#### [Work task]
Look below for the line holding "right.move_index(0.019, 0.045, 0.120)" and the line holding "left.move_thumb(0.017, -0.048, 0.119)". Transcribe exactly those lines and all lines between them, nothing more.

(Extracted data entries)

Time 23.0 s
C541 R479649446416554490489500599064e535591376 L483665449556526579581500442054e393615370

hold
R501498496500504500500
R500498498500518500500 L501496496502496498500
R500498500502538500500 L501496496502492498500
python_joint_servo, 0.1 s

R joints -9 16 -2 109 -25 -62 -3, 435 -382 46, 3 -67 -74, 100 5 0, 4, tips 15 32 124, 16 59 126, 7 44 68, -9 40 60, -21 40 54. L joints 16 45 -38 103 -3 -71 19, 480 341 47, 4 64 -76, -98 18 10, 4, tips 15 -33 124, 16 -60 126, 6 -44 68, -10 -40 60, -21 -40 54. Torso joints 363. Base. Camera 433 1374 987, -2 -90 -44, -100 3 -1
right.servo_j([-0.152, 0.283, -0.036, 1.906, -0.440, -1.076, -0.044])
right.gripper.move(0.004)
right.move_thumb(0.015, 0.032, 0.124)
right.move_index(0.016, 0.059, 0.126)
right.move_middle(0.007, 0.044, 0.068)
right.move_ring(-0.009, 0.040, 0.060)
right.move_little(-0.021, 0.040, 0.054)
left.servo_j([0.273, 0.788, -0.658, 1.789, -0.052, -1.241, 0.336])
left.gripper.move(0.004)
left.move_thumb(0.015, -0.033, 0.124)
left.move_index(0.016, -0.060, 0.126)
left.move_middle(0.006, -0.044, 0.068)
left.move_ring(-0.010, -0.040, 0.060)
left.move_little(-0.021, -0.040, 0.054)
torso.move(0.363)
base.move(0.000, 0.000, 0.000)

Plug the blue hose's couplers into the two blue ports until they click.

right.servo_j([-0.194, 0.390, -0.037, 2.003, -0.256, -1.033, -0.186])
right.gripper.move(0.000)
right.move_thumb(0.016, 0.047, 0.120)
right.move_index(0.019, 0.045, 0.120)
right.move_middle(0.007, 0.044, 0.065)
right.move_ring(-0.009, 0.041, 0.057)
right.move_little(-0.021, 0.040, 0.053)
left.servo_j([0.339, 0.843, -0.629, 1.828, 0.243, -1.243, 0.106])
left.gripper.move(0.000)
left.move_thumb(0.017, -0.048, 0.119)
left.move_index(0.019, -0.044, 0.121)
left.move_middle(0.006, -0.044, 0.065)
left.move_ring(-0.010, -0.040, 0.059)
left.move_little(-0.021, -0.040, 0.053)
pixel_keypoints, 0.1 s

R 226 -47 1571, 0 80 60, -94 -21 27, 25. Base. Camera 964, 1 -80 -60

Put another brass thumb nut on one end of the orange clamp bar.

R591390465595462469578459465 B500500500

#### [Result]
right.move_index(0.019, 0.045, 0.120)
right.move_middle(0.007, 0.044, 0.065)
right.move_ring(-0.009, 0.041, 0.057)
right.move_little(-0.021, 0.040, 0.053)
left.servo_j([0.339, 0.843, -0.629, 1.828, 0.243, -1.243, 0.106])
left.gripper.move(0.000)
left.move_thumb(0.017, -0.048, 0.119)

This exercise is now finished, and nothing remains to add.